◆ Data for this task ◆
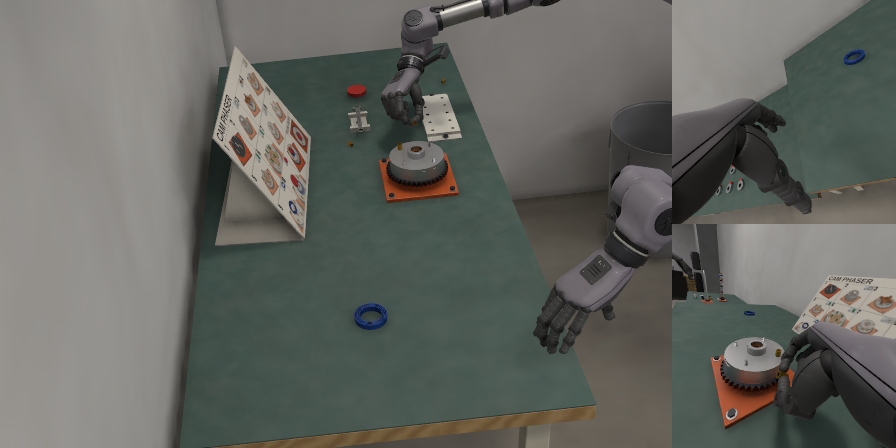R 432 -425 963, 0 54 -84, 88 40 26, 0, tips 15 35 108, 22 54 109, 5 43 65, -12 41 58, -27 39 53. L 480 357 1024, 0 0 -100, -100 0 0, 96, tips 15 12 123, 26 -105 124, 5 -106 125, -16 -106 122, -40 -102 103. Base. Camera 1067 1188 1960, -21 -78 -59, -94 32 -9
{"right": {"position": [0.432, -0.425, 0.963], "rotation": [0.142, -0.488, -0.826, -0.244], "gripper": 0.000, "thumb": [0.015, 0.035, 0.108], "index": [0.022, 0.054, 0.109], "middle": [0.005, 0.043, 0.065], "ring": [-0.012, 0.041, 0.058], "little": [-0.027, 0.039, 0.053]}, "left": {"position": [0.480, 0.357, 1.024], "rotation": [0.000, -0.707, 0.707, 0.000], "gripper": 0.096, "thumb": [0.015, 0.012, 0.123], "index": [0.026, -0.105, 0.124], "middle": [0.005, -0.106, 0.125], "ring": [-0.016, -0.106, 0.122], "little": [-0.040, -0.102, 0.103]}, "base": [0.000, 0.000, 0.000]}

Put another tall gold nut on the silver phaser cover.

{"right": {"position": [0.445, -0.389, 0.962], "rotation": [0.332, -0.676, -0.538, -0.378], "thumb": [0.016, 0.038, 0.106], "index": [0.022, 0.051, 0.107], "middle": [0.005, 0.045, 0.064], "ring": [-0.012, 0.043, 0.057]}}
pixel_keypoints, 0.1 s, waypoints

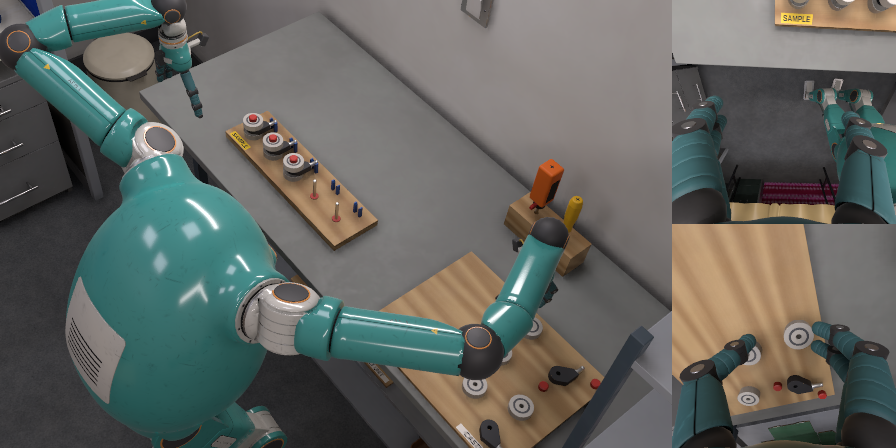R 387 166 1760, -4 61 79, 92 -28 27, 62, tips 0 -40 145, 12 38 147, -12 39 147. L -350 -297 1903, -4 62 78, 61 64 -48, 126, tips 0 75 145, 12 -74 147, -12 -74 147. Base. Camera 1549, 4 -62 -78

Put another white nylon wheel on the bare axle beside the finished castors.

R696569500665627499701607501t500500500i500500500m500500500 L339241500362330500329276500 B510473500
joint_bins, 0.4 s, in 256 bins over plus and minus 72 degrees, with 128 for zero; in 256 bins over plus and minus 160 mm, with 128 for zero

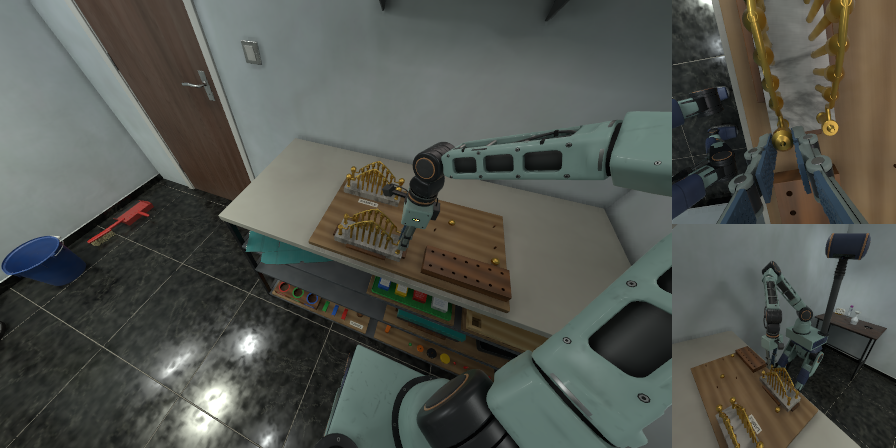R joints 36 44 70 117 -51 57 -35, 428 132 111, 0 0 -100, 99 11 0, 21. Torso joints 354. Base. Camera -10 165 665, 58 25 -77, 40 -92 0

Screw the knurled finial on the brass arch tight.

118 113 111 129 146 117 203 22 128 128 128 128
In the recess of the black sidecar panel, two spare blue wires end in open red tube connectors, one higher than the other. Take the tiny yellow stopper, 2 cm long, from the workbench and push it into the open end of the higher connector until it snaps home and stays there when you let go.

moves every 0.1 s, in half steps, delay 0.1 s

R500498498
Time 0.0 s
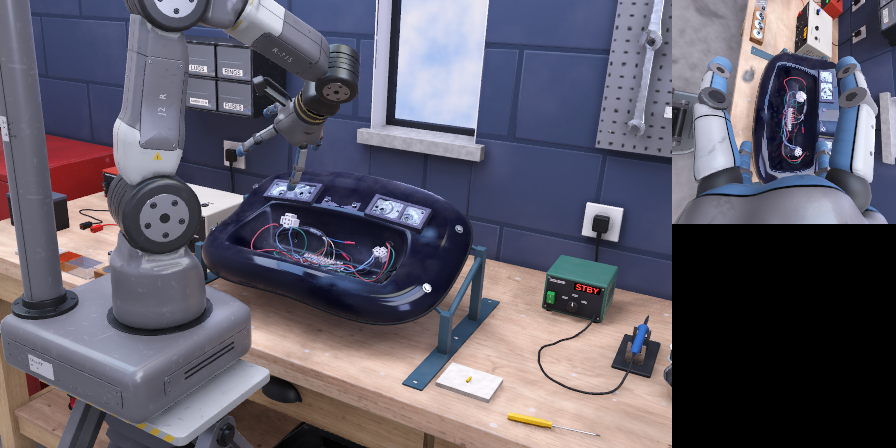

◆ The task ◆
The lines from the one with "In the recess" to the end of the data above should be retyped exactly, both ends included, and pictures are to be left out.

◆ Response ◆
In the recess of the black sidecar panel, two spare blue wires end in open red tube connectors, one higher than the other. Take the tiny yellow stopper, 2 cm long, from the workbench and push it into the open end of the higher connector until it snaps home and stays there when you let go.

moves every 0.1 s, in half steps, delay 0.1 s

R500498498
Time 0.0 s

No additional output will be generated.